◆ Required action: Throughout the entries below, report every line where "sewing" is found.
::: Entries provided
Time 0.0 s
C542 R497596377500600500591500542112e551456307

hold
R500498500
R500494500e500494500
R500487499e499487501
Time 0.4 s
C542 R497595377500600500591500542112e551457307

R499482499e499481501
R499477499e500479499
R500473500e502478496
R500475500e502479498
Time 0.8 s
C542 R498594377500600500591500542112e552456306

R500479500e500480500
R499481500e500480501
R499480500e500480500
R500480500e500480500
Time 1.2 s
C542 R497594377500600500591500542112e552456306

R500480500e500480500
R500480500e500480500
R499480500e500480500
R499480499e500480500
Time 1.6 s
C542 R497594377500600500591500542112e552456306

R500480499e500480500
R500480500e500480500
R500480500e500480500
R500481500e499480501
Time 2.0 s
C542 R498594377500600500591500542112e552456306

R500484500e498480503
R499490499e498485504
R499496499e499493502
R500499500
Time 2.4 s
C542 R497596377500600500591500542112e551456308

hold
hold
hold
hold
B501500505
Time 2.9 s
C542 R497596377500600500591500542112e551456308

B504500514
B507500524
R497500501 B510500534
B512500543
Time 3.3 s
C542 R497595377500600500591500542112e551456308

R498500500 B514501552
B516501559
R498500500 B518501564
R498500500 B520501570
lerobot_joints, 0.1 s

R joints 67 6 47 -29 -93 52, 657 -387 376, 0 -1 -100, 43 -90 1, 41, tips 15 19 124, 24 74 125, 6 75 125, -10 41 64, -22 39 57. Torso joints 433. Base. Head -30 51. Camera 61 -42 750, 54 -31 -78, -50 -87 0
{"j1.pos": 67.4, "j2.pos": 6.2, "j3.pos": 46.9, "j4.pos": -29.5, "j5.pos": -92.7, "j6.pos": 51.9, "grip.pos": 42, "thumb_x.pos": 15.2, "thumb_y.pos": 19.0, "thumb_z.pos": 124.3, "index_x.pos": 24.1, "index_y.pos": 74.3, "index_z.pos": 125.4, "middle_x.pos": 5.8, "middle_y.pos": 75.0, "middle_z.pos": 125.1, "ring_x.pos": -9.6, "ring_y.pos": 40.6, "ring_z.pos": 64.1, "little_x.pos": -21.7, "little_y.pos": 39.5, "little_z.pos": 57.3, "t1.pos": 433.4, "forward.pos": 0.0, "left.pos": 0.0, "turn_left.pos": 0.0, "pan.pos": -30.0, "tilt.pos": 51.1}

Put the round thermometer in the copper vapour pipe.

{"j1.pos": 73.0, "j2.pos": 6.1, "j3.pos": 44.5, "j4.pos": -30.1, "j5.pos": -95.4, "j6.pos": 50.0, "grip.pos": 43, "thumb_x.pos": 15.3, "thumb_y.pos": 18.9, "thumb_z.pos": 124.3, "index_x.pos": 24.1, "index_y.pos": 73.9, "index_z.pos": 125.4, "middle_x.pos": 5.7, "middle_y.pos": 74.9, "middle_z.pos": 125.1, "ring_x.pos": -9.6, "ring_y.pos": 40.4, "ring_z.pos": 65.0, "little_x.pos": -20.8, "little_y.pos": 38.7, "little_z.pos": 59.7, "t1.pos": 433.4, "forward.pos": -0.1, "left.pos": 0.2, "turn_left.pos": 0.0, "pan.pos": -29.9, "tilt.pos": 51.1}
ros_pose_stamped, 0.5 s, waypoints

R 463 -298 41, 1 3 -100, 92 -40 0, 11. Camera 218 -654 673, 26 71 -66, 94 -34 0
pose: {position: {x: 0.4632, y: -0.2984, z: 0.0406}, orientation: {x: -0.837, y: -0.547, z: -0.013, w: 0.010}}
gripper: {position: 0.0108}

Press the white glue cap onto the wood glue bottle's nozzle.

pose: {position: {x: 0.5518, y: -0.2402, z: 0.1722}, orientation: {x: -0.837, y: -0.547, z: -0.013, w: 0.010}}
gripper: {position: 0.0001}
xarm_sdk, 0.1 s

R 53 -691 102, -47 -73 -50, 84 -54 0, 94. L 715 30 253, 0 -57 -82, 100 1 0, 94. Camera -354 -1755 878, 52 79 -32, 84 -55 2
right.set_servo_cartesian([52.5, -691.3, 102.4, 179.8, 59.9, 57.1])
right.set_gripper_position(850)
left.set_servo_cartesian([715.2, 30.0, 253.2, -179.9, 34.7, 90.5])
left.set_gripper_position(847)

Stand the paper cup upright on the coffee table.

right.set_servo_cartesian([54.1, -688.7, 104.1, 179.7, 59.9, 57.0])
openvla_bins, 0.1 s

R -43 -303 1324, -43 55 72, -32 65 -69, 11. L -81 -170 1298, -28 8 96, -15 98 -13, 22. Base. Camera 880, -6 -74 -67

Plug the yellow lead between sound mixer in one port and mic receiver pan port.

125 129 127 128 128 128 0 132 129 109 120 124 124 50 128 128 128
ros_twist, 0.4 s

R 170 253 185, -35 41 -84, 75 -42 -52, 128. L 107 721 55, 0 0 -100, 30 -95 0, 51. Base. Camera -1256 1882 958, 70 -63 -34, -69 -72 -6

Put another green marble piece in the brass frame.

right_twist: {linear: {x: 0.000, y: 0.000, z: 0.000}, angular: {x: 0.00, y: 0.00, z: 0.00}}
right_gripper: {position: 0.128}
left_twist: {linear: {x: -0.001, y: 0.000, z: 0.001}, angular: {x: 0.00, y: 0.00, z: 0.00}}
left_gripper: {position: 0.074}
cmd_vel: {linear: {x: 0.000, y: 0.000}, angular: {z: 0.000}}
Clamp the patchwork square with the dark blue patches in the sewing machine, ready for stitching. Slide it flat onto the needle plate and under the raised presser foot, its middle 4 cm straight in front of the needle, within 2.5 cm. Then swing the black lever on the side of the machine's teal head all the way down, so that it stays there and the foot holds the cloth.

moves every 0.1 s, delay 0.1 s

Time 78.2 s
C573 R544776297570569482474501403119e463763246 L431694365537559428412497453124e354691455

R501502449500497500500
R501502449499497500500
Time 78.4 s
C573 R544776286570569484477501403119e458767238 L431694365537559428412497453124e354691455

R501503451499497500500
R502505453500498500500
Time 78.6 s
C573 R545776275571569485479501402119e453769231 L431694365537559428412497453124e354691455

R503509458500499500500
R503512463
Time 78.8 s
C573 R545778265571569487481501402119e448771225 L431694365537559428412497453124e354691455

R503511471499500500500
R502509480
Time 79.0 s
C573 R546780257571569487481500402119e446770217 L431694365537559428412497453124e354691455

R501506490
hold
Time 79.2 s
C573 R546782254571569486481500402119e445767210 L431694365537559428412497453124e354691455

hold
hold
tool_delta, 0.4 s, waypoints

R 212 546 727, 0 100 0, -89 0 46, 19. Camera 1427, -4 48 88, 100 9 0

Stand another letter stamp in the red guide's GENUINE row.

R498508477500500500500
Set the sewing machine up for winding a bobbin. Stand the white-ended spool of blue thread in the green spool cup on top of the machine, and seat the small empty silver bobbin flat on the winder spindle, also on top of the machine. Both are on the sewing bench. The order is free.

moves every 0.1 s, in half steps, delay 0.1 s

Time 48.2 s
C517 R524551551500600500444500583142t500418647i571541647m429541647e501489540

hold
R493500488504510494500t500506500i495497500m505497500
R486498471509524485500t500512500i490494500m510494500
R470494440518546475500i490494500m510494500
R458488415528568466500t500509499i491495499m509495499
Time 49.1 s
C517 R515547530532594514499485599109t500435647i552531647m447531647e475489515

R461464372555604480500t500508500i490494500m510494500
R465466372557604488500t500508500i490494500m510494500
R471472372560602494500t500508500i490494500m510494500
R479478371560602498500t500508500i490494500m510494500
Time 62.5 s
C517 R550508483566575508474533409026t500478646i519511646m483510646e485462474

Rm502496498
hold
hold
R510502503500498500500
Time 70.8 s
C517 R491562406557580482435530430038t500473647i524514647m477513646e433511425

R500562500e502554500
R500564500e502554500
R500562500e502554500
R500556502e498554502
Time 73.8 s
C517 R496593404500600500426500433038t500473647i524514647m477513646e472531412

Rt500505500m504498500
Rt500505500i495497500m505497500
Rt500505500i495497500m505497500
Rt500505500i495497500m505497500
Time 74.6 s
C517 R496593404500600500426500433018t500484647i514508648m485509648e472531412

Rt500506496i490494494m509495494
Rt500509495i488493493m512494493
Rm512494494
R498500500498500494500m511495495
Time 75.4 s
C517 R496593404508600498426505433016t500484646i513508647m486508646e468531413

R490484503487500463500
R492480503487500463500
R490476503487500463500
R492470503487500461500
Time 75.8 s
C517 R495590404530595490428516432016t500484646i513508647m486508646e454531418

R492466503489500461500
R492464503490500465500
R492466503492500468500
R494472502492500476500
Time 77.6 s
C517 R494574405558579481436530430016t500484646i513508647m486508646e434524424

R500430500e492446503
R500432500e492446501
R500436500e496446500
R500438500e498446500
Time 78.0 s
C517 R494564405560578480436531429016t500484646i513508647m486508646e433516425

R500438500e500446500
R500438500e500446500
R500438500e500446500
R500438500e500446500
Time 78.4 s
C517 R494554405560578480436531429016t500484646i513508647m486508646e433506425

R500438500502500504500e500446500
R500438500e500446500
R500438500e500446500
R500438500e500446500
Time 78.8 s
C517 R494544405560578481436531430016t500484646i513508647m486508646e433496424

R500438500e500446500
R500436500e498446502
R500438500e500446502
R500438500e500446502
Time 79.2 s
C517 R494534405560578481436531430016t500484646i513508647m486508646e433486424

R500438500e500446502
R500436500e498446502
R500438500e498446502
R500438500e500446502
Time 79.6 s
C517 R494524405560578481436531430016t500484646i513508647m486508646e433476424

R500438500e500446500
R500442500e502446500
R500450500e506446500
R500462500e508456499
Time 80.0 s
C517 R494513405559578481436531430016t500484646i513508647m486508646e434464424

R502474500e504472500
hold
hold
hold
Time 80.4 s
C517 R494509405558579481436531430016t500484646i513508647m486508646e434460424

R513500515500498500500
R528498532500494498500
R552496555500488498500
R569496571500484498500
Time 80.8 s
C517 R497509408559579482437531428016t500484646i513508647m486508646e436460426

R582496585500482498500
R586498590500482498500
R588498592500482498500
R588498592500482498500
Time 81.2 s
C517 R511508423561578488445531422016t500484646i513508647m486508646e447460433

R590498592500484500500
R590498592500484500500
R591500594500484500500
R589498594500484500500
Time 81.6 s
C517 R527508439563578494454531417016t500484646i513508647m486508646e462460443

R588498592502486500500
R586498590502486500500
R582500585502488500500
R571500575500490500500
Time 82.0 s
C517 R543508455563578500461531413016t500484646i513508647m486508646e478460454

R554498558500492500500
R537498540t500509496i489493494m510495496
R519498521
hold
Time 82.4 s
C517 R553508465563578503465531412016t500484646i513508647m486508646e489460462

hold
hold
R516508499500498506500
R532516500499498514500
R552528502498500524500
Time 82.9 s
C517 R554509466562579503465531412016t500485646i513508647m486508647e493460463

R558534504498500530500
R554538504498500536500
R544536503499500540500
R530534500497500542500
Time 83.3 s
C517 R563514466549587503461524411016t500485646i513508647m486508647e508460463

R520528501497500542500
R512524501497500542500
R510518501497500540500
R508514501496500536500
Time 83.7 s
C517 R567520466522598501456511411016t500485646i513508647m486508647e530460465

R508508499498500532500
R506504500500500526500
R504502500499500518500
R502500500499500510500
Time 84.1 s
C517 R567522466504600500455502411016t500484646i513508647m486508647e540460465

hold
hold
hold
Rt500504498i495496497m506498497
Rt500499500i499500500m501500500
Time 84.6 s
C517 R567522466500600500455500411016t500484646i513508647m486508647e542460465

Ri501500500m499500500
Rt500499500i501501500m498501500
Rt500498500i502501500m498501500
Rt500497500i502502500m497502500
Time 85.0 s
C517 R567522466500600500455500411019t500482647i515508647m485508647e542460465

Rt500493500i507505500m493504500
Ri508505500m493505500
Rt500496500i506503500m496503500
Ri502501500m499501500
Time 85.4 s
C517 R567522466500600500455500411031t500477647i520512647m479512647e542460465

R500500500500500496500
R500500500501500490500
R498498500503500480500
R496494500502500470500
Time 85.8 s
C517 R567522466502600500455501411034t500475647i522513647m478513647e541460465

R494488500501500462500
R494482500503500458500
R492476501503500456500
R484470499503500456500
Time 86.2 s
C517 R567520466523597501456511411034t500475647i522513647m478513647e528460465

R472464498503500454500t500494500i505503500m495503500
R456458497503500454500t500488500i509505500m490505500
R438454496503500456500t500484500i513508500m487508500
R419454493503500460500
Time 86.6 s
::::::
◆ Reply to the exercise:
Clamp the patchwork square with the dark blue patches in the sewing machine, ready for stitching. Slide it flat onto the needle plate and under the raised presser foot, its middle 4 cm straight in front of the needle, within 2.5 cm. Then swing the black lever on the side of the machine's teal head all the way down, so that it stays there and the foot holds the cloth.
Set the sewing machine up for winding a bobbin. Stand the white-ended spool of blue thread in the green spool cup on top of the machine, and seat the small empty silver bobbin flat on the winder spindle, also on top of the machine. Both are on the sewing bench. The order is free.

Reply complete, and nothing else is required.